Strine—a cadet in the ROTC program at Penn State—was among the students on College Avenue that night. He was also one of the 32 students sanctioned by the university for participating in the ordeal. He pleaded guilty and even served a stint in jail for his participation in the riots. On Monday, the Associated Press ran a piece that read largely sympathetic to Strine’s position. I’m wondering why we’re supposed to give a shit.

Listen, I get that he wasn’t looting liquor stores and lighting police cruisers on fire. But, as students hurled rocks and bottles at a news van on College Avenue, he was one of the young men who moved toward it. Strine claims that he put his hands on the van only after it lay on its side in the middle of the street, but that’s hardly the point.

I’ll be the first to tell you that I’m not proud of everything I did while I was in college. I stayed out too late, drank too much, got wrapped up in a few brouhahas, and had a thing for girls with boyfriends. But in October 2008, my junior year—the night that Penn State beat Ohio State in the Horseshoe—the rowdiest my roommates and I got was when we high-fived after Ryan Howard homered against the Rays in Game 3 of the World Series. While our constituents were at the now-famed Beaver Canyon being Maced and night-sticked for lighting foliage on fire and throwing couches from balconies, we cracked open another round of beers and put the Phillies on the big TV.

Moreover, I was at that intersection on November 9th. I was at the press conference when they fired Paterno and—being a recent alum—was fully aware that students were going to, ahem, react unfavorably. So, a friend and I headed downtown so that I could cover the riots. I live-tweeted the entire night. We were standing at the corner looking on when we began to get hit with stray rocks and bottles intended for the news van.
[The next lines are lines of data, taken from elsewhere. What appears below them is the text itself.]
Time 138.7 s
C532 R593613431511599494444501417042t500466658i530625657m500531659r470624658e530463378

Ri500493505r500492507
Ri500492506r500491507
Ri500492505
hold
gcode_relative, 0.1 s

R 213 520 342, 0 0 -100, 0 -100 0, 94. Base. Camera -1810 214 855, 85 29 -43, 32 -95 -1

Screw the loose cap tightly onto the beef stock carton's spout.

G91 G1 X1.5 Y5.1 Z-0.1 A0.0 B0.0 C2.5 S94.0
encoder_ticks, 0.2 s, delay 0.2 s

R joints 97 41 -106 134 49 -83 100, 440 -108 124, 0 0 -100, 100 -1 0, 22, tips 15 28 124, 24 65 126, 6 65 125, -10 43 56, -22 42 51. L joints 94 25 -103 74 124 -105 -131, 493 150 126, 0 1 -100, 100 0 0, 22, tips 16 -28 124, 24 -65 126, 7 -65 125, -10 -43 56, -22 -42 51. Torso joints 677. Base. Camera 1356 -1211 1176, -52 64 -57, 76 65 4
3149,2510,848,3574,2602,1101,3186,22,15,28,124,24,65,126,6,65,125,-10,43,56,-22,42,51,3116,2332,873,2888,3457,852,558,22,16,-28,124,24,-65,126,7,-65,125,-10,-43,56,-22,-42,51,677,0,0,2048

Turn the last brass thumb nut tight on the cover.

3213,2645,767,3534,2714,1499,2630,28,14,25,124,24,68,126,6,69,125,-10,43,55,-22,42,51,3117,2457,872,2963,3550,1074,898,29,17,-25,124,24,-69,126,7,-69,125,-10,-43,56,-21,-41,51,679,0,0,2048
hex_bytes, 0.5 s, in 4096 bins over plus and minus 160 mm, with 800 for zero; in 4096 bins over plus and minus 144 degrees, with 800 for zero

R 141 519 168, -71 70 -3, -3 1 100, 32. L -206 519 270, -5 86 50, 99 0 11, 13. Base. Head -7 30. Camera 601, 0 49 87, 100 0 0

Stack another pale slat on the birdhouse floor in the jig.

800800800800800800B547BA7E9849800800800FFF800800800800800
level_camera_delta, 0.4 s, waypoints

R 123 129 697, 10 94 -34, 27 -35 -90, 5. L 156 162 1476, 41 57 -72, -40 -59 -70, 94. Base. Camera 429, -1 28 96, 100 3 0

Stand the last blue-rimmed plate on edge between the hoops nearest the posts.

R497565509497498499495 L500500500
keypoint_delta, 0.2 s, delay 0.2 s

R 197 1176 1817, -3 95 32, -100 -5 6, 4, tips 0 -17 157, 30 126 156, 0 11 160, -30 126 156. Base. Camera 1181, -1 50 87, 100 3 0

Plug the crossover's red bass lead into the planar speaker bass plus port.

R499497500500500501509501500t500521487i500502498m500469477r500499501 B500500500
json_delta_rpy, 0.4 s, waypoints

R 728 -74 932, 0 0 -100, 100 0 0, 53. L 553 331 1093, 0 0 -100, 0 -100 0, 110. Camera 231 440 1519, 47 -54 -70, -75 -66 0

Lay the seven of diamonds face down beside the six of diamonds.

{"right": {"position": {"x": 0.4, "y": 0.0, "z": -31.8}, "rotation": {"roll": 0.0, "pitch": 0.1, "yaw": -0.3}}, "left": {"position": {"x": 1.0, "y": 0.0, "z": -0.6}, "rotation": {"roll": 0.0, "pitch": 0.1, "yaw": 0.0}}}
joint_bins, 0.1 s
We then made the conscious decision to back away from the van, instead of toward it, when the crowd began to chant for its upheaval. We watched as students at our university gave every major news outlet a headline and a photograph destined to land above the fold.

Since November, I’ve had a lot of reasons to struggle with my Penn State pride. Between the horrendous acts of Jerry Sandusky and the alleged cover-up, and the scores of students and alumni who took to the Internet in extreme defense of the school and the football program before really considering what might have taken place, I can’t remember the last time that I bumped into someone and wasn’t called upon to address the scandal in some manner. But through it all, the toughest moment for me was that night after the riots. The disdain I held for the students who made matters worse for no reason other than that they were pissed off. Scream into a pillow, have a drink—shit, put a hole in a wall. But to take to the streets and participate in or be a party to that type of destruction was not conducive to the situation.

Justin Strine is upset that no one listened to his account. “No one ever looked at me as an individual. They looked at me as 5,000 Penn State rioters,” he says. Well, that’s because he wasn’t an individual. Instead of doing what he knew was right and backing away from the van, he moved toward it. He wasn’t the rising star ROTC cadet or the Dean’s List student; he was just another Penn Stater contributing to a problem that’s bigger than any one individual.

I don’t feel sorry for him. Not one bit.